NVIDIA · tdene · Apr 3, 2026 · Apr 3, 2026 · Apr 3, 2026 · Apr 3, 2026
@@ -0,0 +1,261 @@
+# Copyright (c) 2026 NVIDIA CORPORATION & AFFILIATES. All rights reserved.
+
+"""Auto-tuning for inference memory parameters.
+
+Profiles activation memory and compute throughput during CUDA graph warmup,
+then solves for optimal (max_requests, max_tokens) based on available GPU memory
+and the memory-bound → compute-bound transition (the "elbow").
+
+See NOTES.md for design rationale.
+"""
+
+import logging
+import math
+from dataclasses import dataclass, field
+from typing import Dict, List, Optional, Tuple
+
+import torch
+
+
+@dataclass
+class AutotuneProfile:
+    """Profiling data collected during CUDA graph warmup.
+
+    Each entry corresponds to one CUDA graph batch dimension's forward pass.
+    """
+
+    # Per-batch-dimension measurements (parallel lists).

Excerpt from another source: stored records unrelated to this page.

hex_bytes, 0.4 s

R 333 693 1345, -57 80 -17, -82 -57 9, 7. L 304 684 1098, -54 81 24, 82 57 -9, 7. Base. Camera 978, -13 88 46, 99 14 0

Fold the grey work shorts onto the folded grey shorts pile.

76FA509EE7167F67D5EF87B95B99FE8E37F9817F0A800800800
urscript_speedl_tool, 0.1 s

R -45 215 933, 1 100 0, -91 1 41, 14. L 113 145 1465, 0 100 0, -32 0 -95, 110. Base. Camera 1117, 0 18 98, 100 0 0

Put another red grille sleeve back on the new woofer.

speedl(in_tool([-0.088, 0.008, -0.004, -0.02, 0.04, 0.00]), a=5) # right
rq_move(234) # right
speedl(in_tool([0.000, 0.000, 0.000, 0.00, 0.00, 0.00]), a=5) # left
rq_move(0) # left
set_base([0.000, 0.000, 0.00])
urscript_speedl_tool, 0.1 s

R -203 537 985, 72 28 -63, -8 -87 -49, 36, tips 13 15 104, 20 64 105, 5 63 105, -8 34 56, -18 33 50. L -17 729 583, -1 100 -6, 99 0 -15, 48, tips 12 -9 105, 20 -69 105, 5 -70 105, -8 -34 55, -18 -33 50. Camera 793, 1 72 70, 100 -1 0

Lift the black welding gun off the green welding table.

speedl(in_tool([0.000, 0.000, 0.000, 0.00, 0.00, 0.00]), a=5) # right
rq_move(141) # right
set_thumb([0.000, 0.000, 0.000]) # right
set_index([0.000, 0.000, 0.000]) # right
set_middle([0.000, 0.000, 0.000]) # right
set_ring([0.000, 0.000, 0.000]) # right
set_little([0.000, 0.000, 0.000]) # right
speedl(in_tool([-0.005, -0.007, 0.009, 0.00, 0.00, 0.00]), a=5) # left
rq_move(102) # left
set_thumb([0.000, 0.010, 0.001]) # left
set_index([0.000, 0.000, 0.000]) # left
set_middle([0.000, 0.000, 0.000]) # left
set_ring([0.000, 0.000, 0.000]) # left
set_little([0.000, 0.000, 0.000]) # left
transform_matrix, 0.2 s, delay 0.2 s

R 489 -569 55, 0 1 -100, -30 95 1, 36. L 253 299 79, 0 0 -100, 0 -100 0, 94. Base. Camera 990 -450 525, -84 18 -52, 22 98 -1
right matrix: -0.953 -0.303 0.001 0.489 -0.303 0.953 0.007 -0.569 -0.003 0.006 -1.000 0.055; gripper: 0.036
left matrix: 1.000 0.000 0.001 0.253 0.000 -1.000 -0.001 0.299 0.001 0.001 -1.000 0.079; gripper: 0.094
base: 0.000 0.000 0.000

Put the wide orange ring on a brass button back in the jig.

+    token_counts: List[int] = field(default_factory=list)
+    peak_activation_bytes: List[int] = field(default_factory=list)
+    step_times_ms: List[float] = field(default_factory=list)
+
+    # Memory accounting constants from the context.
+    block_size_bytes: int = 0
+    mamba_memory_per_request: int = 0
+    max_kv_block_count: int = 0
+    per_request_bytes: int = 0
+    per_token_bytes: int = 0
+
+    # GPU memory state captured before context allocation.
+    gpu_total_bytes: int = 0
+    memory_after_model_load_bytes: int = 0
+
+    def add_sample(self, token_count: int, peak_bytes: int, time_ms: float):
+        """Record one profiling sample."""
+        self.token_counts.append(token_count)
+        self.peak_activation_bytes.append(peak_bytes)
+        self.step_times_ms.append(time_ms)
+
+
+def _build_activation_interpolator(
+    token_counts: List[int], peak_bytes: List[int]
+) -> Dict[int, int]:
+    """Deduplicate and build a sorted mapping of token_count → peak_activation_bytes.
+
+    When multiple samples have the same token_count, keep the maximum peak_bytes.
+    """
+    merged: Dict[int, int] = {}
+    for tc, pb in zip(token_counts, peak_bytes):
+        if tc not in merged or pb > merged[tc]:
+            merged[tc] = pb
+    return dict(sorted(merged.items()))
+
+
+def _interpolate(table: Dict[int, int], x: int) -> int:
+    """Linearly interpolate or extrapolate from a sorted table."""
+    keys = list(table.keys())
+    vals = list(table.values())
+
+    if x <= keys[0]:
+        if len(keys) >= 2:
+            # Extrapolate from first two points.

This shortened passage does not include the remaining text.